Carson Valley Correspondence – April 2016


Winter returned to us in March, after an incredibly warm and dry February. But alas, spring is inevitable, and all critters, humans included, emerge  from their caves in April looking for adventure!

Biking on Foothill Road & Carson River Road

A view from Carson River Road
                                                                                A view from Carson River Road

One of the most pleasurable things to do in the Carson Valley this time of year is to ride a bike! Opportunities abound for all levels of road and mountain bike enthusiasts. For our maiden voyage, Erik and I headed out Foothill Road to Fredricksburg and Carson River Road. Very scenic and easily accessible, this ride gives a ton of bang for the buck! (For more information Click Here.)

If you are a rookie like us, don’t be intimidated by the bike jocks that invade this route; despite our commuter bikes and ragtag appearances, they were actually quite congenial. I even overheard one remark to another as they whizzed past us, “I really admire people who ride bikes like that “! For ride suggestions, the Alta Alpina cycling club has a great website (insert link).

Jobe's Peak
                                                                            View of Jobe’s Peak from Foothill Road

Hike of the Month — Rickey Canyon

View of Smith Valley and the Wassuk Range from the Rickey Canyon Trail
   View of Smith Valley and the Wassuk Range from the Rickey Canyon Trail

If you’re more interested in keeping your feet on the ground, there are plenty of fantastic hikes in the Carson Valley. For easily accessible, well-groomed and moderately well-traveled trails, see the CVTA website and previous Carson Valley Correspondence. Or for a uniquely Nevada-style adventure, step out of your comfort zone and go “outbacking.” Rickey Canyon can be accessed from Upper Colony Road in Smith Valley, NV. This well-marked BLM access point leads into the Burbank Canyon Wilderness Study Area, with fantastic views of rocky cliffs and distant mountain ranges (the Wassuk Range and beyond, the Sweetwaters, and the Eastern Sierra. Although much of the area has been burned in recent fires, there are vast slopes of beautiful well-established bunch grasses and pockets of enormous decadent mountain mahogany.

We encountered not another soul on our seven hour journey, and it was evident from the condition of the road that it had not been used by humans for months (only critter tracks marred the snow cover). On the way up Rickey Canyon, we were treated to an ungulate sighting (group of pronghorn antelope?), and five miles in, to breathtaking vistas of Topaz Lake, the East Walker River and the Sierra. The elevation gain makes this a tough and chilly trek, so bring a lunch, water and a coat and hat! And if you want to be able to walk the next day, be prepared to take some rest stops (ouch!).

Carson Valley Happenings:

The Carson Valley Visitor’s Authority website cannot be beat as a reference to local happenings catering to a variety of tastes and preferences, but I’ll highlight my favorites here.

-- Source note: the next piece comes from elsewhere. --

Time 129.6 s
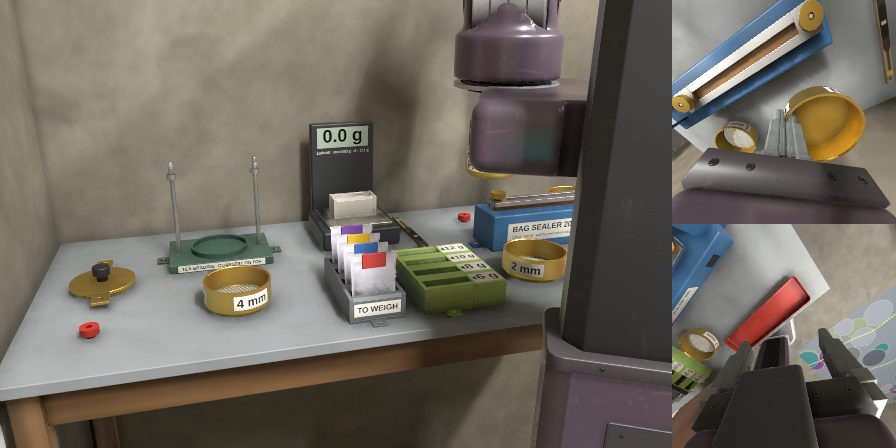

The Carson Valley Arts Council  (CVAC) hosts a screamin’ series of art exhibits and concerts at the Copeland Gallery and CVIC Hall. This month’s trio of artists, Carolyn Denning, Cheyenne McAfee and NancyRaven, present an eclectic and imaginative grouping of art ranging from tinwork to pinhole photography. The CVAC concert offering this month is Run Boy Run, whose tunes range from lyrical to joyful and even raucous, playing April 22 at the CVIC Hall in Minden.

Cartoon by Erik Holland
                                               Cartoon by Erik Holland

Country music singer and wild horse advocate Lacy J. Dalton will be performing at the Carson Valley Inn April 8 at 7 pm, and there is a huge lineup of performers slated for the Genoa Cowboy Festival April 28-May 1.

Speaking of country, the Douglas County Commission voted recently to “amend” the Master Plan to allow increased residential density and commercial development on and around the Corley Ranch, a beautiful agricultural area near the Ruhenstroth community south of Gardnerville. This move has prompted many local residents to ask, “Why have a Master Plan?”